Emerging Stocks Rebound on Cyprus as Cemig Sinks Bovespa

Emerging-market stocks rose for the first time in eight days as Europe weighed options for Cyprus’s bailout and the Federal Reserve said it would maintain the current pace of bond purchases. Brazilian shares slid.

VTB Group, Russia’s second-biggest bank which has a Cypriot unit, rebounded from a three-month low, an Hungarian lender OTP Bank Nyrt. (OTP) jumped. Mirae Asset Securities Co. (037620) fell a third day in Seoul as a cyberattack shut down some computer networks. Brazil’s Bovespa index fell to a two-week low as utility Cia. Energetica de Minas Gerais plunged. China’s Shanghai Composite (SHCOMP) Index surged the most among Asian bourses.

The MSCI Emerging Markets Index (MXEF) gained 0.1 percent to 1,026.35, rising from a three-month low. Investors speculated that the European Central Bank will continue to support Cypriot banks until next week after lawmakers rejected an unprecedented levy on bank deposits. The Fed will continue buying $85 billion of bonds a month to bolster the U.S. economy, the Federal Open Market Commitee said today after meeting in Washington.

“The panic is abating and investors are moving back to riskier assets such as emerging-market equities,” Joseph Dayan, head of markets at BCS Financial Group in London, said by e- mail. “Investors fairly quickly realized that Cyprus in not a precedent for other peripheral European countries and that deposits in mainstream financial systems remain off limits.”

A measure of financial stocks in the developing-nations index rose, while technology companies fell. The broader emerging-market gauge has slipped 2.7 percent this year, trailing a 7.2 percent gain in the MSCI World Index (MXWO) of developed-country stocks. The emerging-markets measure trades at 10.8 times 12-month projected profit, compared with the MSCI World’s 14.2 valuation, data compiled by Bloomberg show.

Emerging ETF

The iShares MSCI Emerging Markets Index exchange-traded fund rose 0.6 percent to $42.23, the first gain in four days. The Chicago Board Options Exchange Emerging Markets ETF Volatility Index, a gauge of options prices on the fund and expectations of price swings, slumped 5.3 percent to 18.09.

The Shanghai Composite gauge of domestic Chinese stocks climbed 2.7 percent after Market Studies LLC’s Tom DeMark, who corectly predicted a retreat in the index last month, said that stocks will rally as much as 28 percent by September.

Brazil’s Bovespa index fell 0.6 percent as Cemig plunged 14 percent, leading utilities lower on concern regulators will limit rate increases. The IPC Index gained 1 percent in Mexico City as homebuilder Urbi Desarrollos Urbanos SAB (URBI*) snapped eight days of losses.

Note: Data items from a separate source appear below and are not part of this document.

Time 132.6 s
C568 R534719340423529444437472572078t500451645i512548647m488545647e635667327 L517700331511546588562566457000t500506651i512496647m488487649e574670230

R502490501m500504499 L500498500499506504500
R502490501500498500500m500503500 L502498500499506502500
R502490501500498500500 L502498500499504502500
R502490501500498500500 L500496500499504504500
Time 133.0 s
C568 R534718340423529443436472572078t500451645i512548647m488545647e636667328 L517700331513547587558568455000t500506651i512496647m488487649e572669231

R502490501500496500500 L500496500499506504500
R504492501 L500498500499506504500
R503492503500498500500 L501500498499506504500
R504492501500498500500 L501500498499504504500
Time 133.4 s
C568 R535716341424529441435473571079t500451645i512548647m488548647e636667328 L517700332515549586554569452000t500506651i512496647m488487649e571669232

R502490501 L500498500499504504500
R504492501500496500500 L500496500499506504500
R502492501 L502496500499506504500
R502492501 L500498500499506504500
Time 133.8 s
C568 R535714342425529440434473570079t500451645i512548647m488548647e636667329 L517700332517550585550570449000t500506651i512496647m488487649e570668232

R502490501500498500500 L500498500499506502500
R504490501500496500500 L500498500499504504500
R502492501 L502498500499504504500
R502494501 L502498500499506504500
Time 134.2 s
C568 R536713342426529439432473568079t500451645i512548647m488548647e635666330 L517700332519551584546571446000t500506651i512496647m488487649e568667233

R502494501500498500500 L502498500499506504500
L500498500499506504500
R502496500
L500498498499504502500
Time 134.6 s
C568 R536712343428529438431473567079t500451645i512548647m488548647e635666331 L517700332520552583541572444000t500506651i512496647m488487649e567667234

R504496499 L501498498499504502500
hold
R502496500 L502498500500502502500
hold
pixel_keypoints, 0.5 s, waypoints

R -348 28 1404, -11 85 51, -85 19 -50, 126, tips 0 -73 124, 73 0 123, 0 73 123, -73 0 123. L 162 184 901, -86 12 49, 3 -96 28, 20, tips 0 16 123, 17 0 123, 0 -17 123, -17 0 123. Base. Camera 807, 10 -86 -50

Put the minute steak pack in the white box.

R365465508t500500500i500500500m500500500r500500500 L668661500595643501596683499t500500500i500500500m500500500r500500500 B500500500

Russia’s Micex Index gained 0.7 percent, rallying for the first time in four days. VTB jumped 1.8 percent after the company said it may lose “only tens of millions of euros” in Cyprus as a worst-case scenario. The ruble strengthened 0.4 percent versus the dollar. The Market Vectors Russia ETF (RSX) jumped 1.1 percent in New York, rebounding from the lowest level since Nov. 28.

OTP Bank

Hungary’s BUX Index added 1.7 percent, climbing for the first time in seven days, as OTP Bank rallied 3.3 percent. The forint strengthened for a second day versus the euro. Hungary plans no “dramatic” measures to help foreign-currency borrowers, Daniel Gyuris, the acting head of the Hungarian Banking Association, said by phone yesterday.

India’s S&P BSE Sensex dropped 0.7 percent, falling for a fourth day amid concern the withdrawal of the government’s biggest partner from the ruling alliance may jeopardize economic reforms.

South Korea’s Kospi Index retreated 1 percent, the most since Jan. 15, with about half the slump occurring in the last 20 minutes of trading. The government is investigating a cyberattack that shut down computer networks for banks and broadcasters. Mirae Asset tumbled 5.1 percent.

The won lost as much as 0.8 percent against the dollar after the government said it will consider steps to curb capital flows.

The extra yield investors demand to own developing-nation dollar debt over U.S. Treasuries fell seven basis points, or 0.07 percentage point, to 293 basis points, according to the JPMorgan Chase & Co. EMBI Global Index.